No podemos olvidar a los miembros de organizaciones criminales, que siembran
terror a través de la violencia, el tráfico de drogas, la trata de personas y
otros delitos graves. Del mismo modo, quienes se benefician del sufrimiento
ajeno a través de la explotación infantil, la pornografía o la violencia
doméstica son igualmente responsables de propagar el mal en la sociedad.
Incluso en el ámbito de la educación, existen quienes, al imponer ideas
retrógradas o perpetuar desigualdades, causan un daño profundo a las futuras
generaciones.
Es importante entonces aclarar la metáfora empleada hasta ahora, para
desambiguar el texto: el Diablo es la personificación del mal o de la maldad;
es la “figura” concreta que damos a algo abstracto para poder entenderlo mejor.
Pero ¿qué es exactamente la maldad?

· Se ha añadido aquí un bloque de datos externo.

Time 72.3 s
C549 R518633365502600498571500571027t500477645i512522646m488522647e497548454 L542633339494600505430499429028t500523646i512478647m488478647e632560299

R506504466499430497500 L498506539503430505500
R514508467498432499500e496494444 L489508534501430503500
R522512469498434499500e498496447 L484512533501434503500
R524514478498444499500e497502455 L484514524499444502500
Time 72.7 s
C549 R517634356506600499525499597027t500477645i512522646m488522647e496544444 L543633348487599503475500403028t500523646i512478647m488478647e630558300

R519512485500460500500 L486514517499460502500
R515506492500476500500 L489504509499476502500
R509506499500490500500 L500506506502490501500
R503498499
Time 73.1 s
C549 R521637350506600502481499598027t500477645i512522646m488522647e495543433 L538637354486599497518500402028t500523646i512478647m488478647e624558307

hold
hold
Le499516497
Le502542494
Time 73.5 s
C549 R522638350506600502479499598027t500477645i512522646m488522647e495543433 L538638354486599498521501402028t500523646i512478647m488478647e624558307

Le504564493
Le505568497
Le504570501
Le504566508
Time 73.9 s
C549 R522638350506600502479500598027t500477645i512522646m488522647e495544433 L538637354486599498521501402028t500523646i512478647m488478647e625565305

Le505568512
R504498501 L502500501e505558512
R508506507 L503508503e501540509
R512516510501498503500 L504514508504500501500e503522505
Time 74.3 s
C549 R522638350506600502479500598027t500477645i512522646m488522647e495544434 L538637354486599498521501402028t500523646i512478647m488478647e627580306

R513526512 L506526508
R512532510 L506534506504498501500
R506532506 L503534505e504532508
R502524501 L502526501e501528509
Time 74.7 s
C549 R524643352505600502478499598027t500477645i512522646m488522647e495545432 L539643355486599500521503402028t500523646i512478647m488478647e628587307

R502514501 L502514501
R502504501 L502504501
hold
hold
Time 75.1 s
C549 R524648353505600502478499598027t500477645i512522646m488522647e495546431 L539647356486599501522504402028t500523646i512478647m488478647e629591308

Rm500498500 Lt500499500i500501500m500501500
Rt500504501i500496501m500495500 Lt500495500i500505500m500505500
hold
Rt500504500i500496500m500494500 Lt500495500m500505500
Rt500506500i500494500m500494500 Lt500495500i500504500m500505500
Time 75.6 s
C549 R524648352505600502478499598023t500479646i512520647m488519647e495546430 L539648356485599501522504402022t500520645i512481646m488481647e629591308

La maldad, desde una perspectiva filosófica
y teológica, es definida como la alteración o descomposición de las
características esenciales del ser. No es una entidad que exista por sí misma,
de manera independiente o autónoma, sino que surge como consecuencia de la
ausencia del bien. Así como la oscuridad es simplemente la falta de luz, la
maldad es la ausencia de bondad, y el mal es la ausencia de bien. Desde esta
perspectiva, la maldad es una degradación de la naturaleza humana, cuya esencia
es la bondad. No nacemos malos, sino que nos convertimos en malos cuando nos
deshumanizamos; es decir, cuando dejamos de potenciar nuestra humanidad y la
suprimimos, ya sea por diversas causas, pretensiones o circunstancias.
San Agustín de Hipona (354 – 430), uno de los principales filósofos y
teólogos del cristianismo, explicaba que esta degradación de nuestras
características esenciales lleva inevitablemente a la privación de nuestra
realización plena. Degradarnos nos priva de alcanzar la plenitud de nuestro
ser, y esta privación se manifiesta en lo que comúnmente llamamos “corrupción”.
Cuando nuestras acciones y decisiones se alejan constantemente del bien, caemos
en una descomposición moral que se convierte en parte intrínseca de nuestra identidad.
El “corrupto”, desde esta línea de pensamiento, es alguien que se ha privado
voluntariamente de alcanzar la cúspide de su ser, y, aunque el término
“corrupto” se ha vuelto tan común que a veces lo aceptamos como parte
inevitable de nuestra realidad, debemos recordar que esta corrupción es una
forma de maldad que nos deshumaniza.
Tener una imagen distorsionada de los seres perversos, tanto ficticios
(como el Diablo, Satanás, Lucifer, etc.) como reales (como los saqueadores,
despilfarradores de dinero público, abusadores, corruptos, estafadores,
mafiosos, asesinos, torturadores, etc.), nos dificulta identificar a quienes
viven generando daños a nuestra sociedad. Además, esta distorsión facilita su
impunidad, tanto social como mediática y judicial. La falta de un análisis
profundo y de una coherencia ética, acompañada de coraje y dignidad, nos lleva
a veces a aplaudir, temer o incluso resignarnos ante quienes generan daños
tremendos, muchas veces irreparables, a nuestra sociedad. Por eso, es
fundamental que rompamos con estas imágenes preconcebidas y aprendamos a
identificar el mal por sus acciones, por los hechos, por sus conductas y/o
comportamientos, no por sus apariencias.